Le problème des automatismes de reprise

Un autre point est intéressant à noter dans ce type de situation : la différence entre une optimisation locale et une optimisation globale.

Il est fort probable que les systèmes en place pris individuellement mettent en oeuvre de bonnes pratiques de continuité :

  • les messages sont mis dans des files d'attentes
  • les réceptions sont acquittées
  • les messages non acquittés sont conservés pour être ré-émis s'il le faut
  • tout ceci est journalisé par le système

La conséquence de cela est que lorsqu'on arrête un de ces systèmes et qu'on le redémarre, il se met automatiquement à inspecter les files d'attente et à ré-émettre ce qui n'a pas été acquitté, etc.

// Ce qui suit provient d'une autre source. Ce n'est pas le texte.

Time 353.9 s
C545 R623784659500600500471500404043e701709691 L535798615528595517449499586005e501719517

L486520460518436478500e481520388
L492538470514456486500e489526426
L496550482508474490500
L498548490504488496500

Ce comportement est tout à fait judicieux lorsqu'un seul de ces systèmes est en panne et redémarre, mais lorsqu'une proportion importante de systèmes est dans ce cas, le redémarrage peut générer un trafic insurmontable qui ne tarde pas à saturer : c'est le fameux effet "boule de neige" qui fut cité lors de la conférence de presse.

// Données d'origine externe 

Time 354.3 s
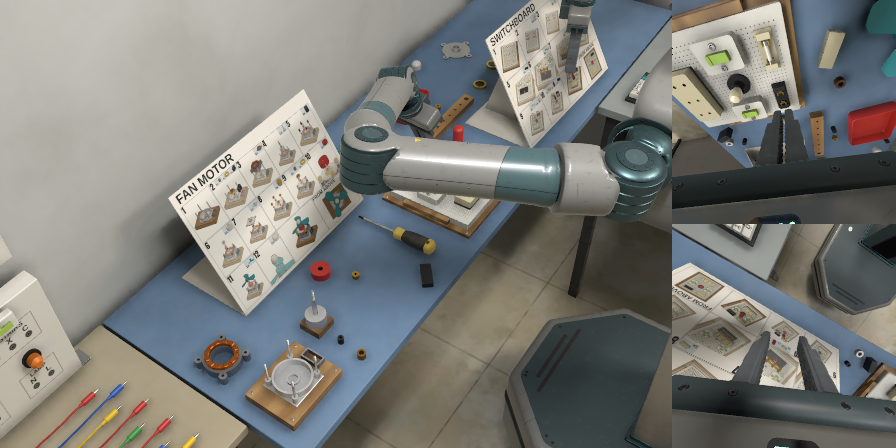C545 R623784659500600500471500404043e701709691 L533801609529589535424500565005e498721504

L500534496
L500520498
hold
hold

La seule solution pour s'en sortir est de purger les logs ou files d'attente et -au passage- d'accepter des pertes de données. Cette purge nécessite de désactiver les automatismes et donc d'intervenir à la main. Cela prend forcément du temps et il faut de plus coordonner les actions pour redémarrer autant que possible sur un point "propre". Encore une fois, je ne dispose pas des détails mais cette situation semble plausible.

Clairement l'optimisation générale n'est pas la somme des optimisations locales.

On le voit sur cet exemple, ce n'est pas qu'une panne de logiciel, c'est aussi un problème général et très difficile de régulation d'ensemble qui diffère des régulations individuelles.

Des facteurs aggravants

La presse en a peu parlé, mais je vois dans cette panne trois facteurs légèrement aggravants:

Les résultats du bac paraissaient ce jour là quelques instants avant la panne. Or les jeunes concernés ont probablement dû envoyer grand nombre de SMS à leurs connaissances sur une courte période.

Les jeunes en question sont plus que d'autres des adeptes des opérateurs à bas coût : Free (qui emprunte des moyens Orange) ou autre Sosh (filiale Orange) sans parler de Virgin...à chaque fois le SMS ou l'appel peut être amené à passer par des éléments rares du réseau (augmentant le phénomène décrit plus haut).

Enfin les départs en vacances avec les déplacements ont augmenté la perception de la panne par l'usager : en effet celui qui se déplace provoque une mise-à-jour dans la base HLR. Si cette mise à jour est impossible, il devient injoignable et ne peut plus passer d'appels. Malheureusement il va insister et générer des appels supplémentaires nécessitant tous un accès au HLR...

Bien sûr, ces éléments n'expliquent aucunement la panne ; mais ils la situent dans un contexte un peu plus difficile que d'autres jours.